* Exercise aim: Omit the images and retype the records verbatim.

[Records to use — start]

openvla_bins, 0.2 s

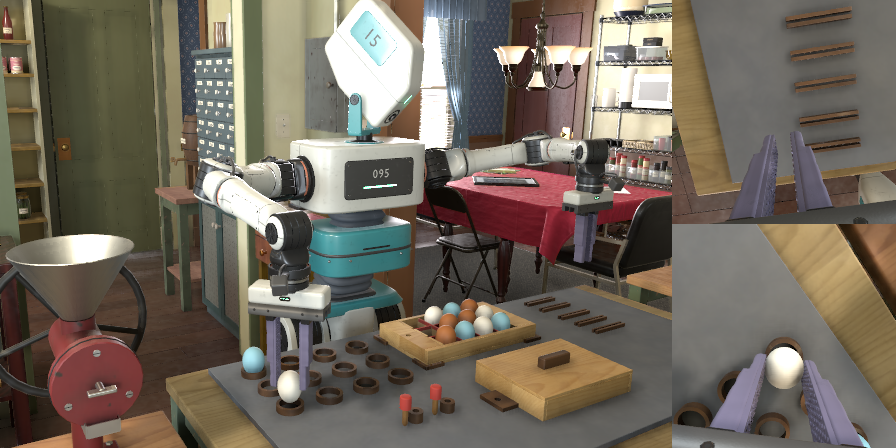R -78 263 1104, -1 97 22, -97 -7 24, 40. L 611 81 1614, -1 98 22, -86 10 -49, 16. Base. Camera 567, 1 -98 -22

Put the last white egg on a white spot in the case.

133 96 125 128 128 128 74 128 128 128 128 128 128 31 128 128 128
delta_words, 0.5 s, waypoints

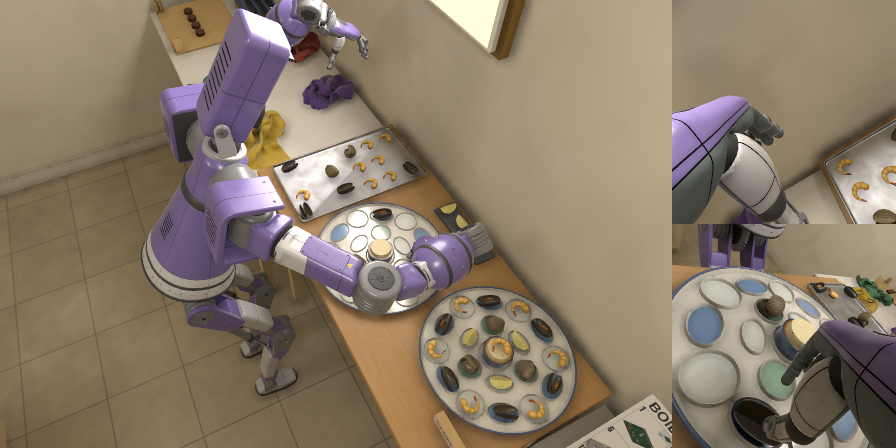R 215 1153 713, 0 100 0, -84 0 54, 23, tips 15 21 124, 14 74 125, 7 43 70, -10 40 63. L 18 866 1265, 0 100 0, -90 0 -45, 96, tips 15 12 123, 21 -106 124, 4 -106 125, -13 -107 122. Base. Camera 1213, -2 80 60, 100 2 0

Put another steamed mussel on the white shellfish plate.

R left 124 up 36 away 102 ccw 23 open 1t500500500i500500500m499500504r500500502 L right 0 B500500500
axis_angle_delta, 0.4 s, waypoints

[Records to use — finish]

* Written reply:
openvla_bins, 0.2 s

R -78 263 1104, -1 97 22, -97 -7 24, 40. L 611 81 1614, -1 98 22, -86 10 -49, 16. Base. Camera 567, 1 -98 -22

Put the last white egg on a white spot in the case.

133 96 125 128 128 128 74 128 128 128 128 128 128 31 128 128 128
delta_words, 0.5 s, waypoints

R 215 1153 713, 0 100 0, -84 0 54, 23, tips 15 21 124, 14 74 125, 7 43 70, -10 40 63. L 18 866 1265, 0 100 0, -90 0 -45, 96, tips 15 12 123, 21 -106 124, 4 -106 125, -13 -107 122. Base. Camera 1213, -2 80 60, 100 2 0

Put another steamed mussel on the white shellfish plate.

R left 124 up 36 away 102 ccw 23 open 1t500500500i500500500m499500504r500500502 L right 0 B500500500
axis_angle_delta, 0.4 s, waypoints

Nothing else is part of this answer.